Путники спешились, привязали лошадей к ограде и уселись на земле вместе с Даркембаем.

– Есть ли у тебя здесь сородич, хоть какой-нибудь близкий человек есть? – спросил у него Ербол. – Говорится ведь, что даже яд легче принимать вместе с родичами. Когда уходил от своих, подумал ли о том, на кого ты можешь опереться, кто может заступиться за тебя?

Он спрашивал с таким видом, таким голосом, словно упрекал Даркембая, который был из того же рода Бокенши, что и Ербол. Старик, не оглянувшись на него, говорил одному Абаю.

– У меня и в Бокенши нет близкого человека, как и в Борсак. Никто не может заступиться за меня. Мои родственники теперь – сорок бедных очагов этого аула. Родственники не по крови, но по жизни. Братья по несчастью. Нас породнило общее горе.

Ербол хмуро посмотрел на него:

– Как же это так?

Даркембай, по-прежнему глядя на одного Абай и упорно не замечая Ербола, отвечал:

– А вот так, Абай.

Посидев в глубоком молчании, Даркембай вдруг поднял голову и, обводя концом толстой палки убогие лачуги аула Коп-жатак, снова заговорил. Теперь в его голосе не звучало

горечи и обиды, заговорил он спокойно, ровно. Лишь изредка едва заметно проскальзывала под седыми усами старика едкая улыбка.

– Вон там живут люди из родов Карабатыр и Анет, они круг­лый год пасли скот у иргизбаев Акберды, Мырзатая, да и у твоего отца в ауле Кунке. А вон там – «бедные соседи» аулов Божея, Байдалы и Тусипа. У этих баев люди ходили в прислугах, в пастухах, наемных батраках. И что же? Все они, так же, как и я, к старости оказались голыми и плешивыми, на большой дороге, с нищенским посохом в руках. Если спросят, какие же баи проживают в этом ауле, то скажут, что здесь проживает старый Даркембай, худосочный старик Дандибай и еле живой, хворый старик Еренай!
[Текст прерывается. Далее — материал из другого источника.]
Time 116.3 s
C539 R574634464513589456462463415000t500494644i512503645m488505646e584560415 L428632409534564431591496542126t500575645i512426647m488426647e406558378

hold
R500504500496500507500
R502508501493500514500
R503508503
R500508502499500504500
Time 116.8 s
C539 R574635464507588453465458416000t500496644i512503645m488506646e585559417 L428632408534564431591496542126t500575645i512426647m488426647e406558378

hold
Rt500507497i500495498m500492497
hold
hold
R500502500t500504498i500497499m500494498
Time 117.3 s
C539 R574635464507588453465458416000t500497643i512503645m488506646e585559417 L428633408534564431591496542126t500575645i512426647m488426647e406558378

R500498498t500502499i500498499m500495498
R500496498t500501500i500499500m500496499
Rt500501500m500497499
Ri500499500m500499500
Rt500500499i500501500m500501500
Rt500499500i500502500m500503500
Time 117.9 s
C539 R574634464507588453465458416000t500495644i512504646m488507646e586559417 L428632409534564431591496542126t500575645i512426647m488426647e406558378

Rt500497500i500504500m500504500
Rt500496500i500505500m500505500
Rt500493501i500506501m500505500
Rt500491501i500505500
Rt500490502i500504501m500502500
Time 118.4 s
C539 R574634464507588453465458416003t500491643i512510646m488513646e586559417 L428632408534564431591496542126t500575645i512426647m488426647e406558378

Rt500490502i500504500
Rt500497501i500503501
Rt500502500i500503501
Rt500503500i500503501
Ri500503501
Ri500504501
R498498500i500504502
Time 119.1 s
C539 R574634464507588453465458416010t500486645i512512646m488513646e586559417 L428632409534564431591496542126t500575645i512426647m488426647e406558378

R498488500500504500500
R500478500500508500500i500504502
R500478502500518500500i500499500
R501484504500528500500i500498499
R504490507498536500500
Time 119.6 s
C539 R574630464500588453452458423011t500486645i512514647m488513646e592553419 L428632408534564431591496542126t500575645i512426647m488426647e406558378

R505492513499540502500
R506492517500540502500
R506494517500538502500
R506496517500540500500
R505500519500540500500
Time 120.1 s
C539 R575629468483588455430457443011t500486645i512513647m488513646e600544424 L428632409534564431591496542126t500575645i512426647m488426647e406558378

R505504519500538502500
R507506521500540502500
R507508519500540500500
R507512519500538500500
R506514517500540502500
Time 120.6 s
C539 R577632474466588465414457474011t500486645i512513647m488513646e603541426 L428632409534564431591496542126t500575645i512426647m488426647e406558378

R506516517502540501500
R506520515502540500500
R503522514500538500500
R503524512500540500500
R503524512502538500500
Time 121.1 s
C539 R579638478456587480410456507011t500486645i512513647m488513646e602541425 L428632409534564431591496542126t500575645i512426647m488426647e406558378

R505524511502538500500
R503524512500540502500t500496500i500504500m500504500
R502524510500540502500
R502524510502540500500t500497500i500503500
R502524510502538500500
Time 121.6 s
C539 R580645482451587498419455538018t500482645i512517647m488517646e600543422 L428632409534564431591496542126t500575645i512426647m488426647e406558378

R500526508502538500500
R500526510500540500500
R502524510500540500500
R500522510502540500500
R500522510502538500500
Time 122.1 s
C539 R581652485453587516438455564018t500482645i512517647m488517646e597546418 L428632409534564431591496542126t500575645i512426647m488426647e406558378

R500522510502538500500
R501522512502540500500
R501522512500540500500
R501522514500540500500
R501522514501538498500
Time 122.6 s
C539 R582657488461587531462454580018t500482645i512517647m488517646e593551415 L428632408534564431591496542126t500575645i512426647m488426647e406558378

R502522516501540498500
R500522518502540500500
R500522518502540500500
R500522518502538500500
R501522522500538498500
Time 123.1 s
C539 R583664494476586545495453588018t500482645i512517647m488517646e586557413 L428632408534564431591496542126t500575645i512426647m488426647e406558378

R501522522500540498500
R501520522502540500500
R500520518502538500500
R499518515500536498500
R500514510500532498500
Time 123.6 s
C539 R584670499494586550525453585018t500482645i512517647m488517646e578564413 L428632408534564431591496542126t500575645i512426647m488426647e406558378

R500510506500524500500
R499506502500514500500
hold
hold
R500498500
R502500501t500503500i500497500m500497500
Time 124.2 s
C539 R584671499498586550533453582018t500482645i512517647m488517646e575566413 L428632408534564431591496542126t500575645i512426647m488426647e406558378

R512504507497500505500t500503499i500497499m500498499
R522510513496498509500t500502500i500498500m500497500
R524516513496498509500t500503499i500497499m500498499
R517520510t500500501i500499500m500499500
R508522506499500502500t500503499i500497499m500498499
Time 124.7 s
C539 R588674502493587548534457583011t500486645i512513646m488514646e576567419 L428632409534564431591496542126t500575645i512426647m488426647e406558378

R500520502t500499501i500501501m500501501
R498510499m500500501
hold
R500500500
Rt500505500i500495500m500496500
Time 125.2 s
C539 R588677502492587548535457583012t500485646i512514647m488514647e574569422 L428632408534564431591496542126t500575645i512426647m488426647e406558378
Все – славные и богатые владетели! Все пробегали жизнь за чужой скотиной, растратили здоровье, спасая чужие табуны и стада в лютые снежные бураны, спали на снегу, под голову подложив кусок льда! Зайдите в каждую из этих дырявых юрт – и увидите, о Алла, одних убогих, больных стариков, рядом с ними - их молодые сыновья, которых слиш­ком рано убила бедность или какая-нибудь злая болезнь. Один болен грудью, кашляет, у другого суставы разнесло, трещат, у третьего руки отморожены. Кто-то лишился глаза, кто-то ноги – словом, одни калеки убогие! Вот это и есть жители рваных лачуг и черных шалашей, и все богатство их – немеряная нищета и бедность. Люди, оказавшиеся не в силах бежать за богатыми караванами Кунанбая, Божея, Байсала, Суюндика, Каратая – и брошенные на дорогах. Вроде того хлама и грязной ветоши, ды­рявых ведер, что остаются на месте становий, когда уходит аул. Да, и я такая же выброшенная ветошь – чем я лучше? Ербол, вот ты говоришь: «Даже яд принимать вместе с родственниками легче!» Ты прав. Но сегодня, сейчас, мои родственники – здесь. У меня общий с ними родовой клич: «Жатак!»

Глубоко задумавшись над словами Даркембая, Абай, ломая шапку в руках, то, сокрушенно вздыхая, то, хмурясь гневно,

беспокойно ворочался на месте. Наконец, близко склонившись к Даркембаю, молвил, заглядывая ему в глаза:

- Оу, Даркембай! Зло и бедность терзают народ. И это рас­крыло тебе глаза. Ни к чему наше казахское красноречие, наше остроумие, искусное славословие, если слово не обладает силою правды! Какой же Кунанбай, какой Суюндик устоял бы перед разящей силой твоего правдивого слова? Неужели на­шлась бы хоть одна честная, разумная душа, которая могла бы возразить Даркембаю? Нет, каждый бы сказал: «Всех разом, одним ударом уложил Даркембай!»